Les tests génétiques sont aussi l’enjeu de batailles. « On éprouve un vertige à la lecture du dernier avis (n° 120) du CCNE, alerte Patrick Vespieren, directeur du département de bioéthique médicale du centre Sèvres des Jésuites à Paris. Il porte sur le développement des “tests génétiques fœtaux sur sang maternel”  » et donne le feu vert à des tests de dépistage de la trisomie   21 sur des cellules fœtales présentes dans le sang maternel pendant la grossesse, via des séquenceurs. Ce qui permet notamment d’éviter des tests invasifs, anxiogènes et risqués comme l’amniocentèse. « Une révolution technologique est en marche », précise Patrick Vespieren, en signalant un piège : voir ce test, initialement réservé à quelque 24   000 cas à risques, proposé aux 700   000   femmes enceintes qui se prêtent chaque année au dépistage de la trisomie   21. Chacune pourra séquencer son fœtus et il sera possible de dépister un nombre important de maladies génétiques. Mais faudra-t-il examiner toutes les données ? Et comment réagir face aux risques révélés ? Cela ferait exploser les indications du dépistage prénatal   (DPN) et, du même coup, les revenus des laboratoires. « Le libéralisme existe aussi en bioéthique », rappelle-t-il.

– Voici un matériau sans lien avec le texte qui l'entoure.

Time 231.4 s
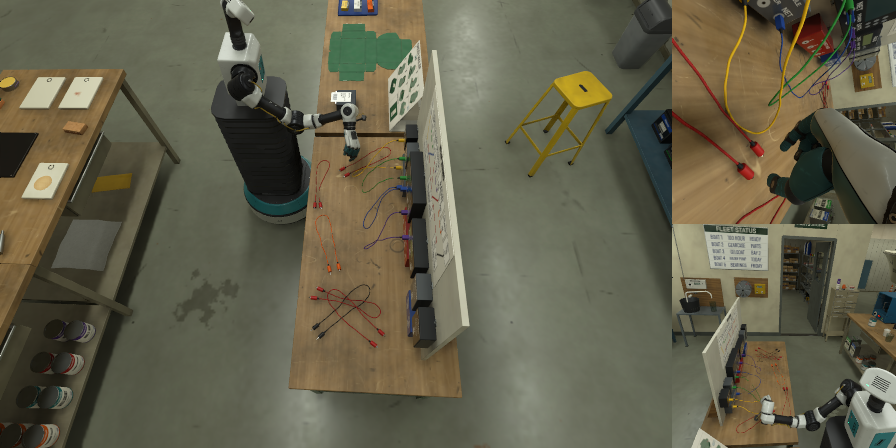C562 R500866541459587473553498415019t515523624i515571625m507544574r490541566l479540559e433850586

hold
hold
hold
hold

Ce que le biologiste Jacques Testart craint, pour sa part, c’est plutôt une explosion du diagnostic préimplantatoire   (DPI) : « Il est beaucoup plus facile et tentant d’intervenir sur une masse d’embryons dans des éprouvettes ! Mais on va peut-être devenir capables de fabriquer les ovules à volonté et ainsi de multiplier les embryons potentiellement analysables, faisant exploser la sélection suivant des facteurs de risques de pathologies, appuyés sur des tests génétiques, etc. Il faut se préparer à une révolution de la procréation. »

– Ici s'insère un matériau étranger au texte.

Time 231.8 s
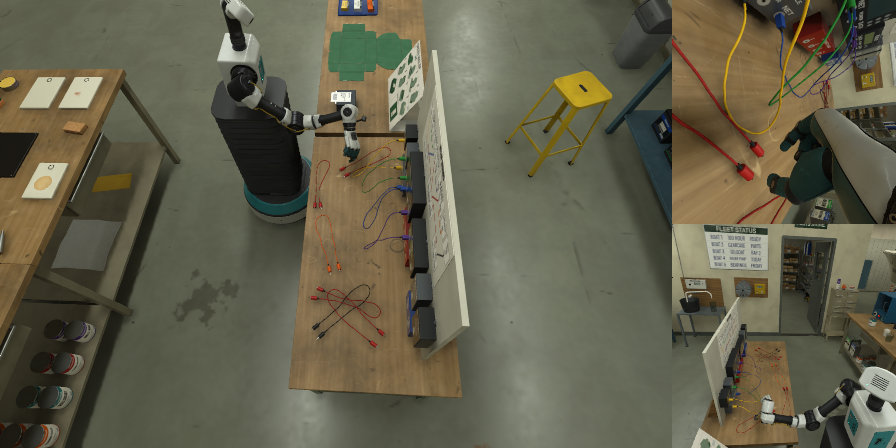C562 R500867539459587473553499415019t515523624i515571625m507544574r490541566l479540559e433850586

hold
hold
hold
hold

Procréation médicalement assistée

La réforme de l’assistance médicale à la procréation (AMP) devait être abordée dans la loi sur le mariage homosexuel. Recul ou stratégie : le gouvernement Hollande a jugé plus opportun de la reporter à l’automne, dans le cadre d’une loi générale sur la famille. Le CCNE prépare également un avis sur la question. Il sera assorti d’une consultation citoyenne. L’enjeu : statuer sur « l’AMP de convenance ». C’est-à-dire hors raison médicale, pour les couples homosexuels notamment. La gestation pour autrui (GPA) devrait aussi faire l’objet d’un avis. Le CCNE s’était exprimé en 1991 sur le sujet, en concluant : « La loi encadrant la pratique n’empêcherait pas les risques qu’elle vise à prévenir. » Comment le débat a-t-il évolué ? À suivre cet automne.